DEAR HARRIETTE: I was married to my college sweetheart for 28 years, and she passed away three years ago. I mourned my wife's passing for about a year's time. Recently, I met this beautiful woman, and I am interested in having a meaningful relationship with her. How much time is enough to mourn a loss of a spouse before you decide to start dating again? -- Finding Love, Chicago
DEAR FINDING LOVE: It used to be that people were told not to date until at least a year after a spouse passed away. Indeed, many years ago, widows would wear black for an entire year out of respect for their husbands' passing. Those rules have relaxed considerably in most parts of the country. You would be far beyond that rule, even if it still were in place.
What's more important for you is if you feel emotionally ready to start to date again. Have you done the spiritual work that you need in order to feel strong and clear about yourself and your goals for the future? When you feel whole, you are able to bring a strong potential partner to a new relationship.

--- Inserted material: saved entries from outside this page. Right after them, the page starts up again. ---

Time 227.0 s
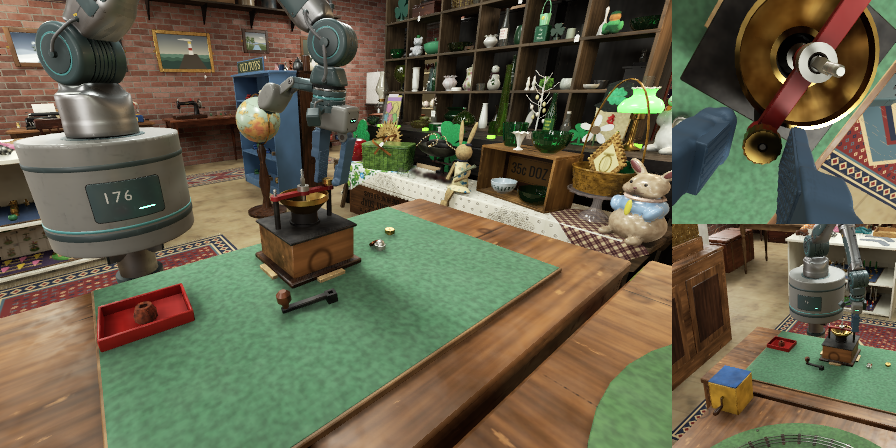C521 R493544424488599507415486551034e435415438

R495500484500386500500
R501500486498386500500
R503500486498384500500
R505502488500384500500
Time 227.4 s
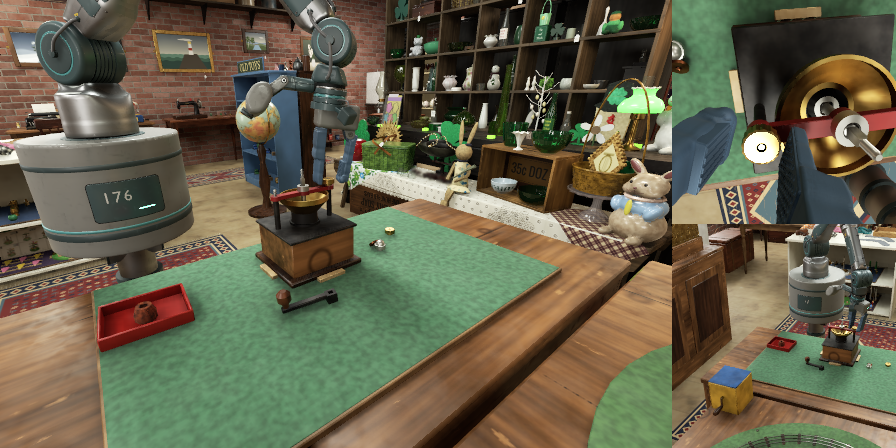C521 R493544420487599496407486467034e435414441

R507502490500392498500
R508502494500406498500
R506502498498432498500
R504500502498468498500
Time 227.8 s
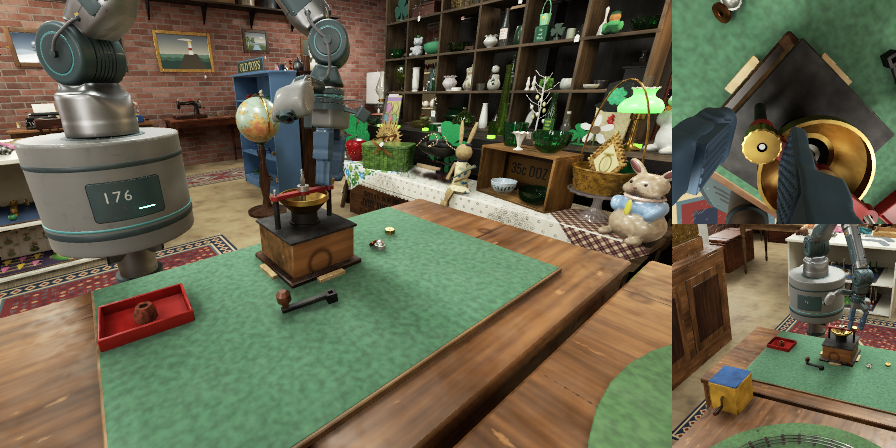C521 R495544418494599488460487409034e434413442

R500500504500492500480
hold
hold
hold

If you feel that you want to explore a relationship with this woman, you should be completely honest with her. Talk about your life when you were married and what type of relationship you had with your wife. Talk about what you value in a partnership and what you hope to experience moving forward. Find out what her interests and desires are. By talking openly about who you are and what you want in life, you can learn from each other whether you could be a good fit. Take your time.